Abbé Paul-Augustin Madimba : Pour faire de la justice transitionnelle un véritable levier de paix, il faut établir la vérité, déterminer les responsabilités et réparer les victimes. L’idée d’une commission vérité et réconciliation avait déjà été avancée pour examiner les violences et les responsabilités accumulées au fil de l’histoire récente du pays.
Il ne suffit pas de panser les blessures. Les auteurs et responsables des violences doivent également répondre de leurs actes, tandis que les victimes doivent être reconnues et réparées. Cela impose aussi un examen critique des précédents dialogues et des engagements restés sans application. Après tant de concertations, il faut se demander ce qu’elles ont concrètement apporté à la population.
Infos27 : Comment garantir l’application effective des décisions issues de ce dialogue annoncé ?
Abbé Paul-Augustin Madimba : Pour garantir l’application effective des décisions, il faut responsabiliser les acteurs et assurer un véritable suivi des engagements. Chacun doit reconnaître sa part de responsabilité et répondre de ses actes.

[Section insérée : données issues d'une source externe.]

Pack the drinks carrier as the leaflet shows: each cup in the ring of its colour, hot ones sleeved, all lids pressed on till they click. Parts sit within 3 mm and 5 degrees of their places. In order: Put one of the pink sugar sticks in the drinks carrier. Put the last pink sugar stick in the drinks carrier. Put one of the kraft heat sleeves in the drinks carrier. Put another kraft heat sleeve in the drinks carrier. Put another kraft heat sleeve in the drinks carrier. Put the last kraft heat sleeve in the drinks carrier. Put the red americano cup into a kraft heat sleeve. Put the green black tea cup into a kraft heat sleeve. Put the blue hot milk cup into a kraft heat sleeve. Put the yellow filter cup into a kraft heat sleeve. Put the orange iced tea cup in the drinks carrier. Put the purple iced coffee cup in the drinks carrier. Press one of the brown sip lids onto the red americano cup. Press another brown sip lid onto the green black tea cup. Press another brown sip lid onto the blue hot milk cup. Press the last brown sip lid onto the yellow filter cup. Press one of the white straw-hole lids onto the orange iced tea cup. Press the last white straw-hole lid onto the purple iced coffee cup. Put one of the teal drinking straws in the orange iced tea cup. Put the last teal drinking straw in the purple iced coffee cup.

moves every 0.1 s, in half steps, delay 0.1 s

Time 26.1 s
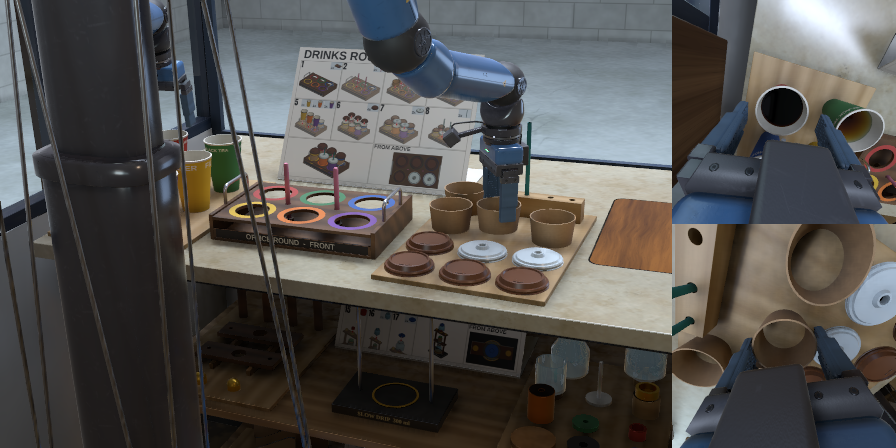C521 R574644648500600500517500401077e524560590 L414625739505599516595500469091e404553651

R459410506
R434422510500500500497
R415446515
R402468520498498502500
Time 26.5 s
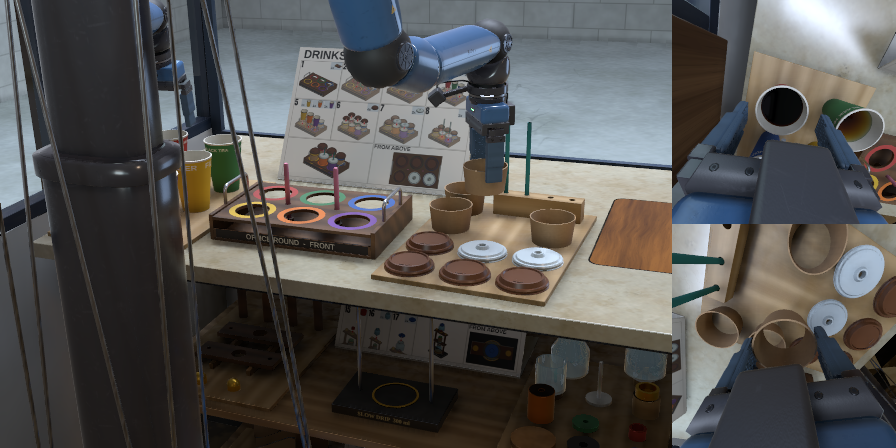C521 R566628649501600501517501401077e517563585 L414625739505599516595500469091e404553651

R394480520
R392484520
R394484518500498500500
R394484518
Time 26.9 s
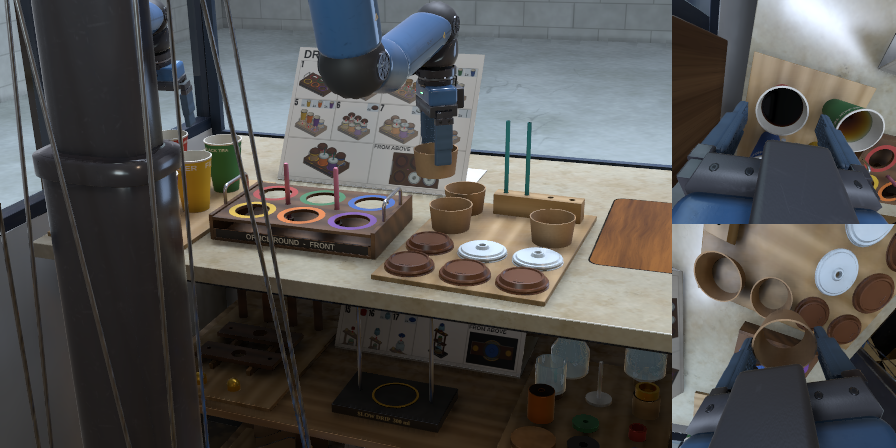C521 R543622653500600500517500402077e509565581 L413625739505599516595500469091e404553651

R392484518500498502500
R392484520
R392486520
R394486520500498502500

Aucun accord politique ne peut produire une paix durable s’il se limite à redistribuer des postes et des responsabilités institutionnelles.
Les engagements doivent être assortis de mécanismes de suivi, les responsabilités clairement établies et les victimes réellement prises en compte. Les dialogues successifs ont souvent débouché sur de nouveaux arrangements politiques, alors que les populations ont continué à subir les conséquences des crises. À la fin, le peuple reste le dindon de la farce.
La crédibilité d’un nouveau dialogue dépendra donc moins du nombre de personnalités réunies autour d’une table que de sa capacité à placer les citoyens, leurs souffrances et leurs attentes au centre des décisions.